A Meta anunciou uma mudança estratégica e decidiu manter, ao menos temporariamente, o funcionamento do Horizon Worlds VR em seus dispositivos Quest. A reviravolta ocorre pouco tempo após a empresa confirmar o encerramento da plataforma. Segundo informações transmitidas pela Band, a companhia havia estabelecido inicialmente, em 17 de março, que o acesso seria desativado em 15 de junho. Contudo, em menos de 24 horas, a liderança da empresa voltou atrás na decisão.
O diretor de tecnologia (CTO) da Meta, Andrew Bosworth, utilizou sua conta no Instagram para esclarecer que o serviço continuará operando em realidade virtual por tempo indeterminado. A motivação para o recuo teria sido a pressão direta de usuários e entusiastas, que expressaram preocupação com a perda de acesso a jogos e conteúdos já estabelecidos dentro do ambiente virtual.
Mudanças no desenvolvimento e suporte
Embora a plataforma permaneça ativa nos headsets Quest, a Meta implementará mudanças significativas em sua operação. Ficou determinado que não haverá a inclusão de novos títulos ou jogos inéditos na versão VR do Horizon Worlds. O foco principal da equipe de desenvolvimento foi oficialmente deslocado para o aplicativo móvel, lançado em 2023, e para o novo Horizon Engine.
Na prática, os jogos que já fazem parte do catálogo em VR continuarão acessíveis.

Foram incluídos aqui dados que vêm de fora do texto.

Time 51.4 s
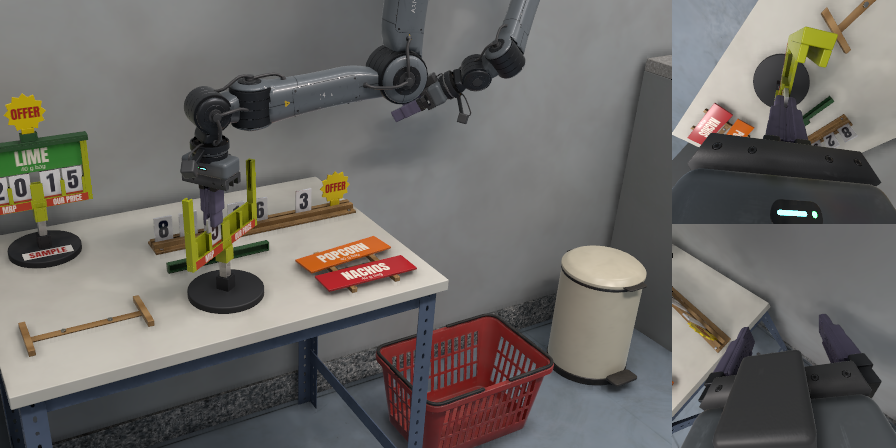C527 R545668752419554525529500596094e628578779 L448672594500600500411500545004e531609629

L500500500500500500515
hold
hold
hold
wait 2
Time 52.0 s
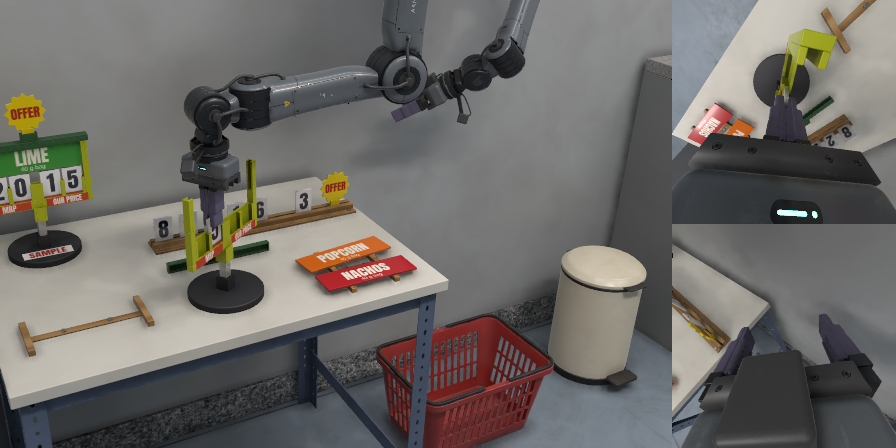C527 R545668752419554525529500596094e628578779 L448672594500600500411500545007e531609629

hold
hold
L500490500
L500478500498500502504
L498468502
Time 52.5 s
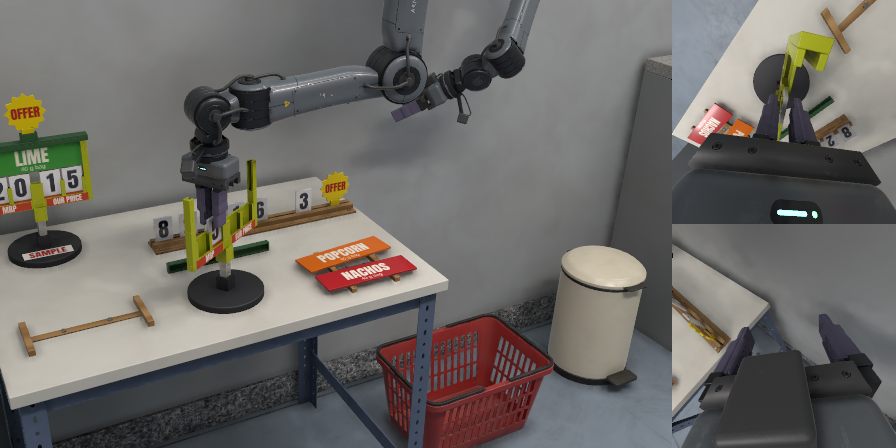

O motor gráfico Horizon Unity será mantido exclusivamente para garantir o suporte atual em realidade virtual, enquanto os novos investimentos em criação e consumo serão concentrados na experiência mobile.

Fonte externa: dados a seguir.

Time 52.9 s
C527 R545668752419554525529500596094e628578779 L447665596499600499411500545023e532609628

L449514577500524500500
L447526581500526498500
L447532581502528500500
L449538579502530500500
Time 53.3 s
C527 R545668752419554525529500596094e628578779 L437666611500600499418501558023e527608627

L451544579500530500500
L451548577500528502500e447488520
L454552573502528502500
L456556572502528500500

Posicionamento da diretoria
Andrew Bosworth rebateu críticas sobre o possível declínio do projeto, afirmando que houve interpretações equivocadas sobre os planos da gigante de tecnologia. O executivo declarou que o distanciamento gradual de certas funções em VR não significa o fim do Horizon. Ele reforçou que a Meta continua trabalhando no desenvolvimento das próximas duas gerações de hardware de realidade virtual.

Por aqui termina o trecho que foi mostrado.